50 dialectgezegden bevatten `andere`

  1. 't éne gat met 't aaner stopp'm (=een lening afsluiten om een andere lening af te betalen) (Westerkwartiers)
  2. 't ien of 't aer (=het ene of het andere (kiezen) ) (Noordwijks)
  3. 't is net of de duvel d'r met speult (=het ene na het andere gaat mis) (Westerkwartiers)
  4. 't roer omgooi'n (=een andere koers gaan volgen) (Westerkwartiers)
  5. 't zal a'n gat voarn (=dat zal andere koek zijn) (Kaprijks)
  6. ' t Ergste waat dich kan euverkómme is te haoje van emes dae van einen angere hiltj! (=Het ergste wat je kan overkomen is te houden van iemand die van een andere houdt.) (Kinroois)
  7. ' t is aans as aans (='t is anders dan andere keren) (Westerkwartiers)
  8. à geen zie-j (=aan de andere kant) (Heerlens)
  9. aander boaze, aander wette (=andere bazen, andere wetten) (Antwerps)
  10. Aander hoar veur de kar (=Een andere vriendin) (Voorthuizens)
  11. aaulen en draaugen (=de ene bui na de andere) (Klings)
  12. án de gunne kânt (=aan de andere kant) (Horster)
  13. Ane ginne kantj (=Aan de andere zijde) (Hunsels)
  14. aste viël kamëraote hëbs, kraajgste ook viël vijande (=als je buigt voor de ene, laat je de andere je achterste zien) (Munsterbilzen - Minsters)
  15. da' s lood om old iezer (='t ene is niet beter dan 't andere) (Westerkwartiers)
  16. dadander (=het andere) (Maldegems)
  17. das aanderen tei as kaffei (=dat is andere koek) (Bilzers)
  18. das andere tee (=dat is heel wat anders) (Kortemarks)
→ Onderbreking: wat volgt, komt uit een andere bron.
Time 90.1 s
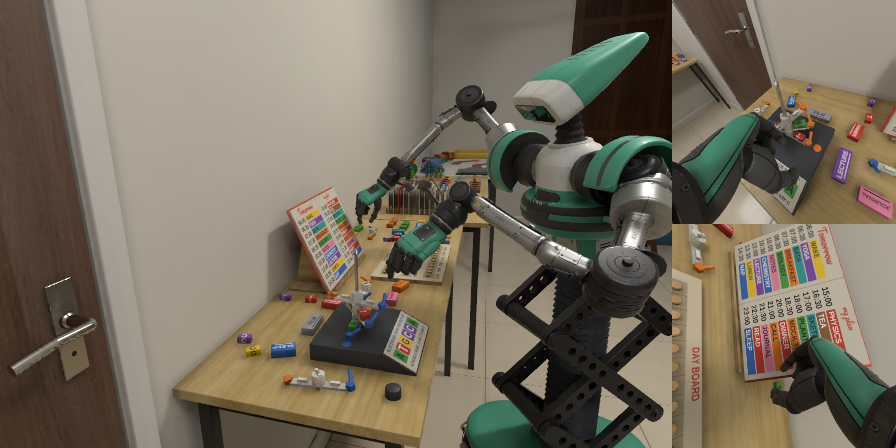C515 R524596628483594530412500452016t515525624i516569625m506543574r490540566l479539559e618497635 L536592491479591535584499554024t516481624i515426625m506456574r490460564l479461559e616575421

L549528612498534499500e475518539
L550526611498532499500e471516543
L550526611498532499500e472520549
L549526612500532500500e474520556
  19. das jeulemaol dur Den Bos (s) eene (=dat is aan de andere kant van Oudenbosch) (Oudenbosch)
  20. dat snijt heul'ndaal onner (=dat komt door andere dingen in het gedrang) (Westerkwartiers)
  21. de iene boer vroagt an den nare boer, wei giet het be oer pjerd me pjerd da giet nie da lupt, en wei lupt oer pjerd oh het giet (=de ene boer vraagt aan de andere boer hoe gaat met Uw paard de boer antwoord mijn paard gaat niet, dat loopt, en hoe loopt Uw paard oh het gaat) (Heusdens)
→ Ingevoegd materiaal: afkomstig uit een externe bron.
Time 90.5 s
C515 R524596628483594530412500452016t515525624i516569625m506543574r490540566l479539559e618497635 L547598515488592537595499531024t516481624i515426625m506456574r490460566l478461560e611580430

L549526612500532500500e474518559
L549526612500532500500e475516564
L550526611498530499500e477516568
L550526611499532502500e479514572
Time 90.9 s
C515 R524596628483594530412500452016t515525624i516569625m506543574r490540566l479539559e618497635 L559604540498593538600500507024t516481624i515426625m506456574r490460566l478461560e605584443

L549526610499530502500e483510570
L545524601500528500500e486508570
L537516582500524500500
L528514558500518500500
  22. de kappellekes afdoen (=van het ene café naar het andere lopen, overal blijven plakken) (Meers)
  23. de vinke zit te tsjienkn (=de vink lokt de andere vinken met haar contactroep) (Waregems)
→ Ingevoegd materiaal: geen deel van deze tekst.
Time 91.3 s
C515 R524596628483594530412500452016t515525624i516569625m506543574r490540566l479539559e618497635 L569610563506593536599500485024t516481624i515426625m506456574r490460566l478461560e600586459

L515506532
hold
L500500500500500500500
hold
  24. de weegaarde (=de andere sok, bijvoorbeeld) (Veurns)
  25. den andere kant van ' t woter (Moailebeik), soert van oever t' woater (=de rechteroever van de Dender) (Aalsters)
  26. den derde keir dat ich vër ët zinge de kërk autgoeng, moch ich nimei bènne en dan bèn ich noë ën aander kërk op zik gegon (=toen ik me de derde keer terugtrok, mocht ik niet meer binnen en ben ik op zoek gegaan naar een andere) (Munsterbilzen - Minsters)
  27. den éne zen daud es den andere ze braud (=er zijn altijd profiteurs) (Bilzers)
  28. den iëne kieër te bot, den andere kieër te zot (=wispelturig van karakter zijn) (Meers)
  29. Den iene vliegt deur de weireld en den andere kröpt erduer (=Lot van het leven) (Herentals)
  30. denk ok om dien medemins'n (=denk ook aan andere mensen) (Westerkwartiers)
  31. die most 'n pik hooi luste (=mij is een andere mening toegedaan over die gast) (Westfries)
  32. e lijfstuk (=lied dat men boven alle andere verkiest) (Sint-Niklaas)
  33. Eune keer dit, Anderu keer dat, ik weet ut mut jou ook niet hoar... (=De ene keer zeg je dit, de andere keer dat. je bent niet te volgen) (Utrechts)
  34. Geenènd (=Aan de andere zijde) (Geffes)
  35. geld zik geld (=rijken trekken altijd op met andere rijken) (Munsterbilzen - Minsters)
  36. ginnekaant (=aan de overkant / andere kant) (Brakels (gld))
  37. hee kik met 't ene oog in de andere wèke (=Hij kijkt scheel) (Twents)
  38. hij preekt 'n heul aander evangelie (=hij vertelt een heel andere waarheid) (Westerkwartiers)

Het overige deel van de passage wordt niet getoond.